They're fleeing the ad industry for the same reason so many "Jack Tars" fled from Britain's Royal Navy. In fact, in order to staff ships, hundreds of thousands of sailors had to be impressed. That means taken against their will and forced to work, ie they were enslaved.

Here's why: From roughly 1650 to 1800, wages for common English sailors stayed the same. They didn't go up one ha'penny, whatever a ha'penny is. 


I have only anecdotal information on this--and there is no independent press that looks into the advertising industry anymore--but my guess is that since the Robert Jacoby/Martin Sorrell/Saatchi brothers era--since the rise of holding companies, salaries for 85 percent to 95 percent of people in advertising are lower, in adjusted dollars, than they were almost half-a-century ago.

Advertising pay is less than it was in 1980. (For those who like short paragraphs.)

What we have here is a perfect storm of greed. 

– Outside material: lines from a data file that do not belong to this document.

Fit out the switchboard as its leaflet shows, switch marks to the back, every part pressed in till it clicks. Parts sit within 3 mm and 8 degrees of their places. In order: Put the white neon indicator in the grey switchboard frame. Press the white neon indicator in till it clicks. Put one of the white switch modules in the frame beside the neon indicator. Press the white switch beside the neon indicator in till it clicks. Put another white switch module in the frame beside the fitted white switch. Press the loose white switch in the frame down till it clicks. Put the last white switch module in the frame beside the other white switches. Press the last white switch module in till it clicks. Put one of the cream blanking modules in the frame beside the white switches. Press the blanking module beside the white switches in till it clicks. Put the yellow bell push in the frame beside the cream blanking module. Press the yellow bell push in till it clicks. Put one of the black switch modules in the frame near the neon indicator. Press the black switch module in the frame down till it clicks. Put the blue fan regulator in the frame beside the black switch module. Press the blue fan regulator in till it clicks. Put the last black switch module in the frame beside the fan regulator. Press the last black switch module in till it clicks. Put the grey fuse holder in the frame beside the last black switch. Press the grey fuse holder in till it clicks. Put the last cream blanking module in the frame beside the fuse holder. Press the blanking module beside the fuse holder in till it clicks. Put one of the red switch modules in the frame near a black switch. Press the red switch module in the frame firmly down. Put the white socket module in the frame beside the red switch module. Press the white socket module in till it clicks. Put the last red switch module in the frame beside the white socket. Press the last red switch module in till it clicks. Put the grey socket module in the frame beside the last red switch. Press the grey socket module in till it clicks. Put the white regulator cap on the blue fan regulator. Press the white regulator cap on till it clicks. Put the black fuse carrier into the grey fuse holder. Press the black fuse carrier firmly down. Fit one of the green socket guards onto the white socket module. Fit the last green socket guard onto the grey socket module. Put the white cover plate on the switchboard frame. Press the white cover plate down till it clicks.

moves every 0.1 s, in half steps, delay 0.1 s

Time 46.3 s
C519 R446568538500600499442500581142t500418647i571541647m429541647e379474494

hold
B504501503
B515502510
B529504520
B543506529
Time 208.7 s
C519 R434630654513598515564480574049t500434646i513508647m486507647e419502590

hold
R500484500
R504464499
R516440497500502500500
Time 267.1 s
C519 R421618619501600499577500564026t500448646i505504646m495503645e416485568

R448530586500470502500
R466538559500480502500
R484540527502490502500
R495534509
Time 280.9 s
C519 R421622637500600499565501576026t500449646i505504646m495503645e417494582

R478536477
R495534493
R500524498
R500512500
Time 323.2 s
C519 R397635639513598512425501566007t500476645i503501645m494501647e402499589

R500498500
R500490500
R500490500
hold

The best people in advertising--in any business--have always been ambitious and competitive. They've always wanted a raise every year--not just a cost of living increase--a genuine improvement in their standard of living. That's human nature. That's relatively immutable. That won't change.

Cave people wanted nicer caves. Better mammoth skin frocks. A nicer ocher cave painting.

Human nature.

Probably Neanderthal nature, too.

Ad people want the same things people have wanted since the rise in American liberalism which emerged from John Maynard Keynes and his influence on Franklin Roosevelt's New Deal. They've wanted to own a home. They've wanted college for their children. They've wanted good healthcare. A night off now and again. Maybe a week in St. Kitts every so often. And maybe four or five years of retirement before they die. Oh, and some work they could be proud of.

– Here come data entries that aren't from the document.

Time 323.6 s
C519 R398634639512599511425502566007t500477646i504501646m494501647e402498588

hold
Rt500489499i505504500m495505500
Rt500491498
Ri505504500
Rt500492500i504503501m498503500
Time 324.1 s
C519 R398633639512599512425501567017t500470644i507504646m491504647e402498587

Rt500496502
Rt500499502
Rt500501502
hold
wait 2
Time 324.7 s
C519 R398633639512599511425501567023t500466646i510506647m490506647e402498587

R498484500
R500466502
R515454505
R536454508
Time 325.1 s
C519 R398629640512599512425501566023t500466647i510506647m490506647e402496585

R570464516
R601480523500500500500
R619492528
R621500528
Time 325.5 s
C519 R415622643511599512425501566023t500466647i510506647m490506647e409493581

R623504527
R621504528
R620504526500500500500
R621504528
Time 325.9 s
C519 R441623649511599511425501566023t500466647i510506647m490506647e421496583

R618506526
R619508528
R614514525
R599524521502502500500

None of that is really plausible in today's ad industry. In fact, it's not economically feasible as long as the Chieftains of the industry earn 200 to 300 times what the median worker makes. There's just not enough money to go around.

I agree people are burnt out.

I agree people want to work from home more often.

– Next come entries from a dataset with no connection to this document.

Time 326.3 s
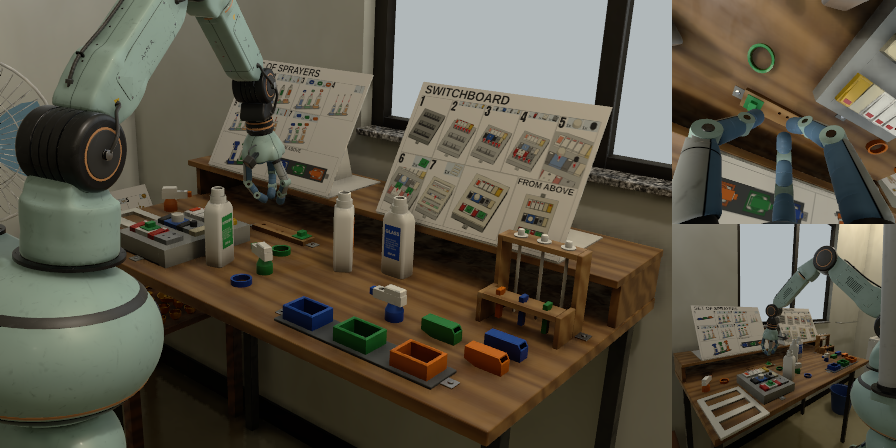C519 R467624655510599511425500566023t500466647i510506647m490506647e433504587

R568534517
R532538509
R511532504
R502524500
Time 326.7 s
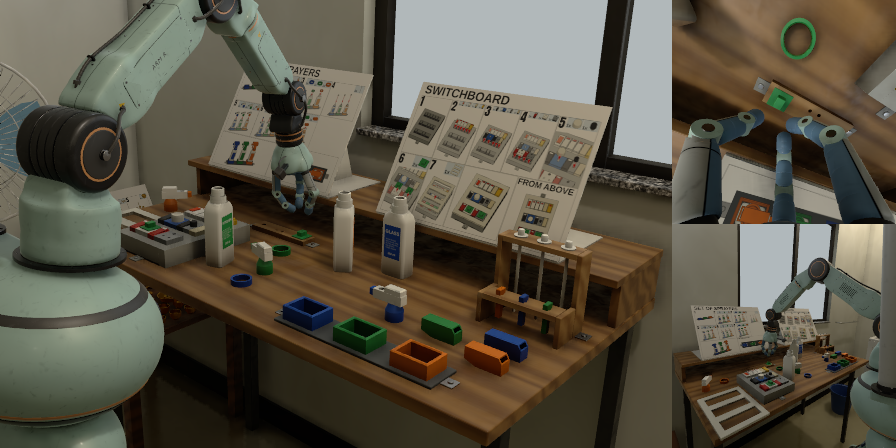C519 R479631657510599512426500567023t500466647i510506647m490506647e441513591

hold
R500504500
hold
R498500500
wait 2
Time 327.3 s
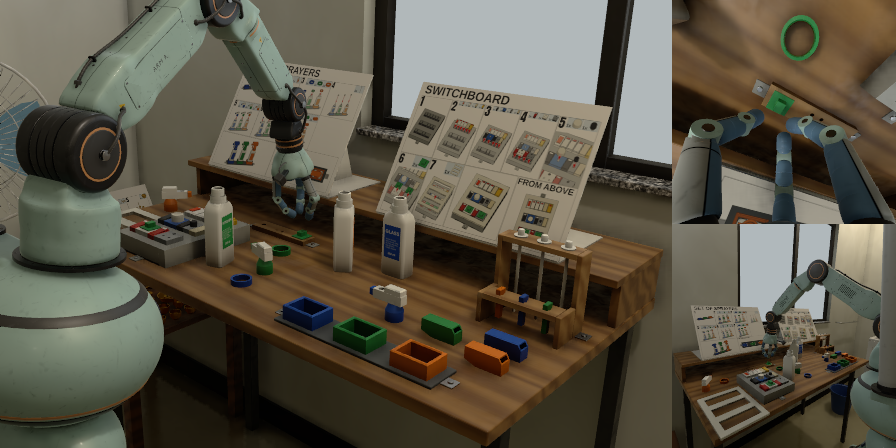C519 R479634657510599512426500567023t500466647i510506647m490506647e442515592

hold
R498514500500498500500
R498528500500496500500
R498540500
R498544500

But those two conditions are partly the result of inadequate pay, inadequate advancement, inadequate fairness.

Why spend two hours on a train (your commute is long in part because your salary is low) to work for a dead-end job that where the profit of a few demands low-wage unpaid hours from many?

I don't love working on my own. It's tough. Way more arduous than anything I've ever done. Like Derek Walker writes, running your own thing makes you "chief instigator, janitor, secretary and mailroom person." It's unrelenting. 

But when people ask, I tell them this. "It's nice to have restored for myself the relationship between hard work and pay." 

What's more, when GeorgeCo., LLC, a Delaware Company does hire planners, account people, producers, art directors, editors, colorists, designers, writers, etc. I pay them top-dollar because my clients deserve the best people. Not just the cheapest. People flee from me all the time. They're not fleeing from the work I offer. Because I try to treat people well and pay them what they deserve.

I think that's what's missing today.